Evaluation involves assessing the success of an intervention against a set of indicators or criteria [35,36], which Meyrick and Sinkler [37] suggest should be based on underlying principles in relation to the initiative. For this reason the framework includes six principles of capacity building. The rationale for each principle is given below, along with a description of some suggested criteria for each principle. The criteria presented are not an exhaustive list. As the framework is developed and used in practice, a body of criteria will be developed and built on further.

Principle 1. Research capacity is built by developing appropriate skills, and confidence, through training and creating opportunities to apply skills

Rationale

The need to develop research skills in practitioners is well established [3,4,6], and can be supported through training [14,26], and through mentorship and supervision [15,24,28]. There is some empirical evidence that research skill development increases research activity [23,38], and enhances positive attitudes towards conducting and collaborating in research [39]. Other studies cite lack of training and research skills as a barrier to doing research [30,31]. The need to apply and use research skills in practice is highlighted in order to build confidence [40]and to consolidate learning.

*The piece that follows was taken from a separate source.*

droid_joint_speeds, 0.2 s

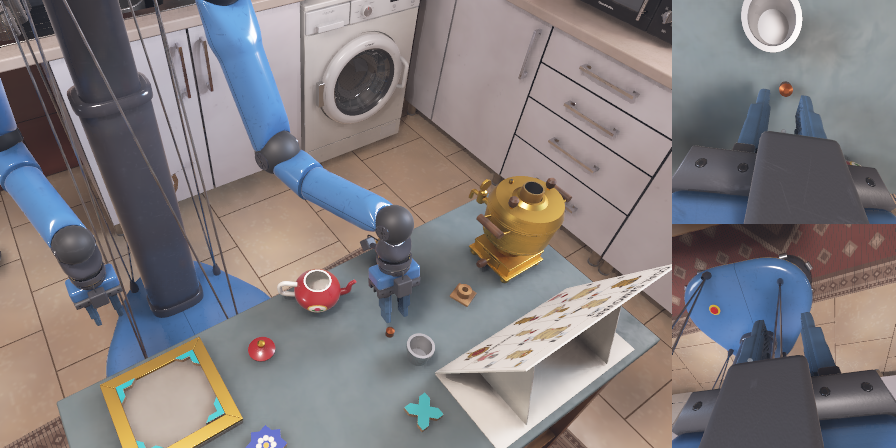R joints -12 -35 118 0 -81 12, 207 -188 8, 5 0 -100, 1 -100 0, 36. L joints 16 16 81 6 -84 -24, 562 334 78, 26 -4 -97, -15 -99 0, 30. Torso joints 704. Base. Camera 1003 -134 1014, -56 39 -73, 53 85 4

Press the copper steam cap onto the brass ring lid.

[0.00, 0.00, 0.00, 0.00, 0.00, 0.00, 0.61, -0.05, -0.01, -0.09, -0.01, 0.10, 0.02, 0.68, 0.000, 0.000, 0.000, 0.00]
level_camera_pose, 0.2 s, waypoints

Some needs assessment studies highlight that research skills development should adopt 'outreach' and flexible learning packages and acknowledge the skills, background and epistemologies of the professional groups concerned [7,15,39,41,42]. These include doctors, nurses, a range of allied health professional and social workers. Developing an appropriate mix of professionals to support health services research means that training should be inclusive and appropriate to them, and adopt a range of methodologies and examples to support appropriate learning and experience [15,31,41]. How learning and teaching is undertaken, and the content of support programmes to reflect the backgrounds, tasks and skills of participants should therefore be measured. For example, the type of research methods teaching offered by networks and support units should reflect a range and balance of skills needed for health service research, including both qualitative and quantitative research methods.

Skills development also should be set in the context of career development, and further opportunities to apply skills to practice should be examined. Policy and position statements [14,26] support the concept of career progression or 'careers escalator', which also enables the sustainability of skills. Opportunities to apply research skills through applications for funding is also important [9,10,22,43,44].

At team and network level Fenton et al [34]suggest that capacity can be increased through building intellectual capacity (sharing knowledge), which enhances the ability to do research. Whilst there is no formal measure for this, an audit of the transfer of knowledge would appear to be beneficial. For example teams may share expertise within a project to build skills in novice researchers [45]which can be tracked, and appropriate divisions of workload through reading research literature and sharing this with the rest of the team/network could be noted.

The notion of stepping outside of a safety zone may also suggest increased confidence and ability to do research. This may be illustrated at an individual level by the practitioner-researcher taking on more of a management role, supervising others, or tackling new methodologies/approaches in research, or in working with other groups of health and research professionals on research projects. This approach is supported by the model of RCB suggested by Farmer and Weston [15] which supports progress from participation through to academic leadership.

Some examples of criteria for measuring skills and confidence levels are give in table table11.

Table 1
Building skills and confidence

Principle 2. Research capacity building should support research 'close to practice' in order for it to be useful

Rationale

The underlying philosophy for developing research capacity in health is that it should generate research that is useful for practice. The North American Primary Care Group [24] defined the 'ultimate goal' of research capacity development as the generation and application of new knowledge to improve the health of individuals and families (p679). There is strong support that 'useful' research is that which is conducted 'close' to practice for two reasons. Firstly by generating research knowledge that is relevant to service user and practice concerns. Many argue that the most relevant and useful research questions are those generated by, or in consultation with, practitioners and services [3,11,24], policy makers [46] and service users [47,48]. The level of 'immediate' usefulness [49] may also mean that messages are more likely to taken up in practice[50]. Empirical evidence suggests that practitioners and policy makers are more likely to engage in research if they see its relevance to their own decision making [31,39,46]. The notion of building research that is 'close to practice' does not necessarily mean that they are small scale, but that the research is highly relevant to practice or policy concerns. A large network of practitioners could facilitate large scale, experimental based projects for example. However, the adoption of certain methodologies is more favoured by practice because of their potential immediate impact on practice [47] and this framework acknowledges such approaches and their relevance. This includes action research projects, and participatory inquiry [31,42]. An example where this more participatory approach has been developed in capacity building is the WeLREN (West London Research Network) cycle [51]. Here research projects are developed in cycles of action, reflection, and dissemination, and use of findings is integral to the process. This network reports high levels of practitioner involvement.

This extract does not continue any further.